9. The method according to claim 1, wherein a pre-press determines at least one of the following operations:

the pre-press which is operatively connected to the workflow system recognises a job folder having all of the relevant parameters;

a job ticket is automatically assigned to the pre-press, for which processing machines then prepare;

as soon as the processing machines are ready for processing, to the extent that paper from the appropriate job is taken in, a standby message appears, and

production starts only once a digital printing machine and the workflow system report a set-up process as complete.

10. The method according to claim 1, wherein a created JDF (job definition format) is automatically transmitted to a pre-press, wherein the pre-press reads the relevant processing parameters from the JDF in operative connection with at least one integrated PDF (customer input), wherein a PDF file is imposed, and wherein imposition carried out is reported back to the workflow system.

11. The method according to claim 1, wherein a JDF (job definition format) is sent from the workflow system to a print manager, and wherein the print manager controls a digital printing machine.

12. The method according to claim 1, wherein a pre-press provides at least the following processes:

as soon as processing machines are ready for processing, to the extent that paper from the appropriate job is taken in, a standby message appears, and

production starts or is authorised only once a digital printing machine and the workflow system report a set-up process as complete.

13. The method according to claim 1, wherein a JDF (job definition format) is sent from a line control, which directly or indirectly controls all of the processing machines acting downstream of a digital printing machine.

14. The method according to claim 1, wherein the workflow system is supplied with at least one of the following items of process data:

a gray box JDF;

a run list;

a PDF; and

a PDF/VT,

wherein, upon the workflow system being supplied with a plurality of process data, said data are introduced in any desired combination and order.

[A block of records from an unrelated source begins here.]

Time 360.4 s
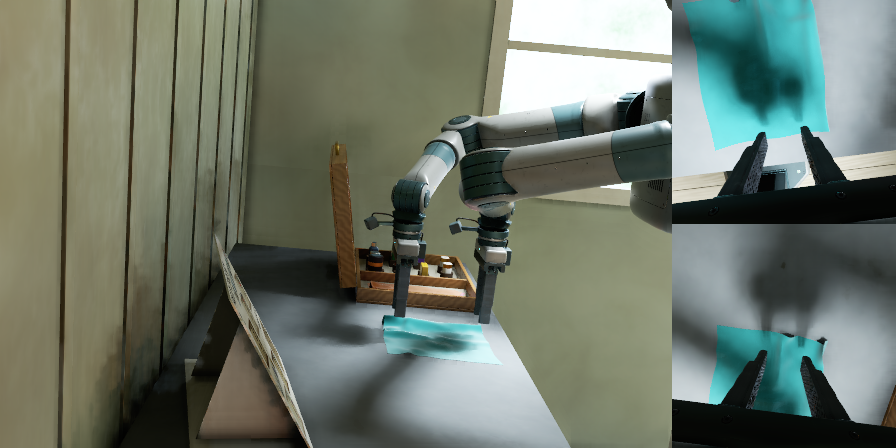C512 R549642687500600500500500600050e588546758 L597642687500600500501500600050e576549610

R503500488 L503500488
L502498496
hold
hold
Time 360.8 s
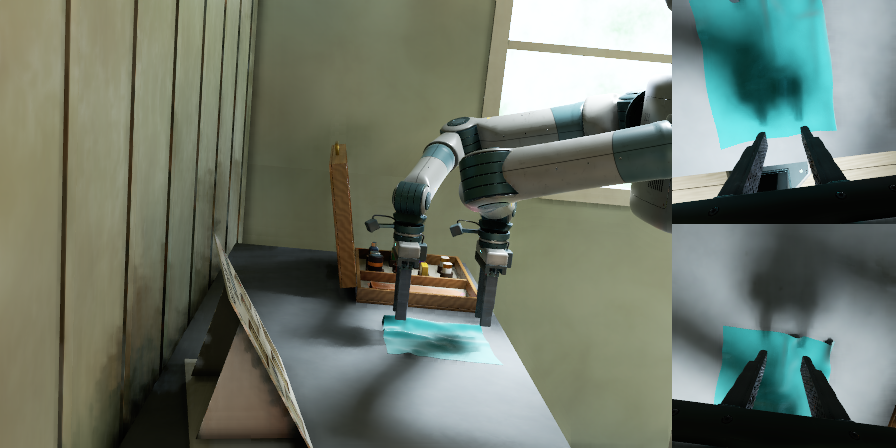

15. The method according to claim 1, wherein an editor interprets a run list as processes, and wherein a PDF/VT supplies at least one of a pre-press and a digital printing machine with additional meta data.

16. The method according to claim 1, wherein the workflow system is supplied with additional process data.

17. The method according to claim 1, wherein the workflow system is operatively connected to at least one MIS introduced from outside which introduces at least one of at least one additional gray box JDF and a run list into the workflow system.

18. The method according to claim 1, wherein individual printed products produced by the digital printing as the components of the stack are differentiated from one another and are retrievable for processing by means of at least one of a physical delimitation and an electronic delimitation.

19. The method according to claim 1, wherein individual printed products produced by the digital printing as the components of the stack are finished off by means of at least one processing in saddle stitchers, perfect binders and book sewing machines.

20. The method according to claim 1, wherein the printed products are provided with a cover at least during the final processing in a processing machine.

21. The method according to claim 1, wherein at least PDF or PDF/VT formats contain meta data relating to covers of the printed products, and in that the covers are assigned to the respective printed products variably and individually.